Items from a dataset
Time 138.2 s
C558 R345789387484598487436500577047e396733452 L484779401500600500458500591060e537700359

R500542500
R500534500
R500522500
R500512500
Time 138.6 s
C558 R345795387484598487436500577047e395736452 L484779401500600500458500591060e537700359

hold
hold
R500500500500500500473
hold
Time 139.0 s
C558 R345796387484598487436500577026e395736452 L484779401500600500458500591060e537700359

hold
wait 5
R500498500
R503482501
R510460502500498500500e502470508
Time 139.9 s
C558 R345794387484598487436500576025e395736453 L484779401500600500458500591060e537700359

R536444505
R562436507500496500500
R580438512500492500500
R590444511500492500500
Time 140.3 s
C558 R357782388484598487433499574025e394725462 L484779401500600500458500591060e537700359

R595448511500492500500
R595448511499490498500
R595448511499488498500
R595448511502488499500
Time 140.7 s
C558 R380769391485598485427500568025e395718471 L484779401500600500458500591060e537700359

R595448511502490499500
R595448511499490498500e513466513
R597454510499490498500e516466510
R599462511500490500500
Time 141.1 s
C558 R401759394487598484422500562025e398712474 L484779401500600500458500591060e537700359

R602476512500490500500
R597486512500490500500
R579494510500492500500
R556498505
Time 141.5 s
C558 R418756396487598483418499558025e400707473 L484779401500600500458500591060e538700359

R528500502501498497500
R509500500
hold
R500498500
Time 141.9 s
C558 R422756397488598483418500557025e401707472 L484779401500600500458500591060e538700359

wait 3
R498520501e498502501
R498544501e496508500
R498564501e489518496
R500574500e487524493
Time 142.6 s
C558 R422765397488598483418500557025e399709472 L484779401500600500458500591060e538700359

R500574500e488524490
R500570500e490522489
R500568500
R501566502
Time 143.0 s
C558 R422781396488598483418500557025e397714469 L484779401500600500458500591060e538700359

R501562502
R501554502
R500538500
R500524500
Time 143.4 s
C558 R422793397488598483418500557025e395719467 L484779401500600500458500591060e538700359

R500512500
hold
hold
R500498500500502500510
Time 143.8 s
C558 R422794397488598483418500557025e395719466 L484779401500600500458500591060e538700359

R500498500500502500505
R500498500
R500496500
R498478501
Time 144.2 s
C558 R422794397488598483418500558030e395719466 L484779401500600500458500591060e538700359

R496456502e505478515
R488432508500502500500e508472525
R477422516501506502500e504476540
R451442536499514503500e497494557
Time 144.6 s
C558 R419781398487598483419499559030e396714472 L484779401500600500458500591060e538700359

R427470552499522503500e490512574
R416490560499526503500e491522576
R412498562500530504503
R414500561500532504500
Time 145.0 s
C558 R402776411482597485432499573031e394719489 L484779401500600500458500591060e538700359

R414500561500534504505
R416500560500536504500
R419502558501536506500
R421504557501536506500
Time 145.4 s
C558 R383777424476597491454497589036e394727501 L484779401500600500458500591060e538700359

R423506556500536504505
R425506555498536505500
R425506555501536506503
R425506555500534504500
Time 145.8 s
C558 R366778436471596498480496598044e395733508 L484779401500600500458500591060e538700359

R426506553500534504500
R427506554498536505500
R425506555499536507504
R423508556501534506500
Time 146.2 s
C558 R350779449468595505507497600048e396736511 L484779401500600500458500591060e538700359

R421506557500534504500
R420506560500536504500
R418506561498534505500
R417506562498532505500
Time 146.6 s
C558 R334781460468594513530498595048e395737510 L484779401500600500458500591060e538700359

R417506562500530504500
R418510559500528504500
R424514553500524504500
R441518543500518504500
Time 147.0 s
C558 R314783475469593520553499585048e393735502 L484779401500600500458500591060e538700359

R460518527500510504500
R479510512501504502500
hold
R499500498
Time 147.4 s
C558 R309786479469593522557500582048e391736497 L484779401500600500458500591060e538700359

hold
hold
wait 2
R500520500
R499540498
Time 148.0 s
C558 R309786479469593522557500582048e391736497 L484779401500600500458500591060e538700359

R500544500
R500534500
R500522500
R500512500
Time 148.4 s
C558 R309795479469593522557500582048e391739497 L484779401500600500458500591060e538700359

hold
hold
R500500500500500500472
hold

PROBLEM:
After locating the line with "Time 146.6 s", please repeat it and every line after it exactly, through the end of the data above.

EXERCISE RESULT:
Time 146.6 s
C558 R334781460468594513530498595048e395737510 L484779401500600500458500591060e538700359

R417506562500530504500
R418510559500528504500
R424514553500524504500
R441518543500518504500
Time 147.0 s
C558 R314783475469593520553499585048e393735502 L484779401500600500458500591060e538700359

R460518527500510504500
R479510512501504502500
hold
R499500498
Time 147.4 s
C558 R309786479469593522557500582048e391736497 L484779401500600500458500591060e538700359

hold
hold
wait 2
R500520500
R499540498
Time 148.0 s
C558 R309786479469593522557500582048e391736497 L484779401500600500458500591060e538700359

R500544500
R500534500
R500522500
R500512500
Time 148.4 s
C558 R309795479469593522557500582048e391739497 L484779401500600500458500591060e538700359

hold
hold
R500500500500500500472
hold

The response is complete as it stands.